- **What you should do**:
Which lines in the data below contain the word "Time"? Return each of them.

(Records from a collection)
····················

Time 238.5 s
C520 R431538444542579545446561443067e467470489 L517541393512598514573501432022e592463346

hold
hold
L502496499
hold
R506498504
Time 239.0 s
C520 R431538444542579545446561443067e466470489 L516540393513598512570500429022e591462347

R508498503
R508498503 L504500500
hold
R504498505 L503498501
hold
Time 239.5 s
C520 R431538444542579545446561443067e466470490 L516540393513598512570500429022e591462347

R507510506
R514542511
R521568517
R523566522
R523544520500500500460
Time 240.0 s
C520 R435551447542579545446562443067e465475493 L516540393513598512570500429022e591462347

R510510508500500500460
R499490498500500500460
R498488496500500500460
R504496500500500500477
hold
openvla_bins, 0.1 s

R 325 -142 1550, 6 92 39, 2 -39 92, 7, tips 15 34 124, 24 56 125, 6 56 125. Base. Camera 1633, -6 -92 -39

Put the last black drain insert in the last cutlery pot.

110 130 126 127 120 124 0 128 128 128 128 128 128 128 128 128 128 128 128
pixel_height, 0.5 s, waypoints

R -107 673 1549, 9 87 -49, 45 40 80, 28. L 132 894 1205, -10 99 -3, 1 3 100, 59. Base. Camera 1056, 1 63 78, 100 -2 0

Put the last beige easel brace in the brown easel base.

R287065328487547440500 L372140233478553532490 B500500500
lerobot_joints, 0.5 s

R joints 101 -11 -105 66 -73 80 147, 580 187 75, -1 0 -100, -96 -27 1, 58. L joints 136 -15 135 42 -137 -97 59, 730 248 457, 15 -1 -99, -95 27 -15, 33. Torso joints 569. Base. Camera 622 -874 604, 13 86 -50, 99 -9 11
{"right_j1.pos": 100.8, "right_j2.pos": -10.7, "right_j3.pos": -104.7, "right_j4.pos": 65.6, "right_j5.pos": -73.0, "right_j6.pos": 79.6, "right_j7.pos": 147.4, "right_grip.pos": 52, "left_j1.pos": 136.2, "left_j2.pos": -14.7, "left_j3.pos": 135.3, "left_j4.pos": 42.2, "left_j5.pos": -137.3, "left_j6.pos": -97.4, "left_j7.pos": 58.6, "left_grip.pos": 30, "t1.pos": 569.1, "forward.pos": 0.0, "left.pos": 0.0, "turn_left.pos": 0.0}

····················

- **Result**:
Time 238.5 s
Time 239.0 s
Time 239.5 s
Time 240.0 s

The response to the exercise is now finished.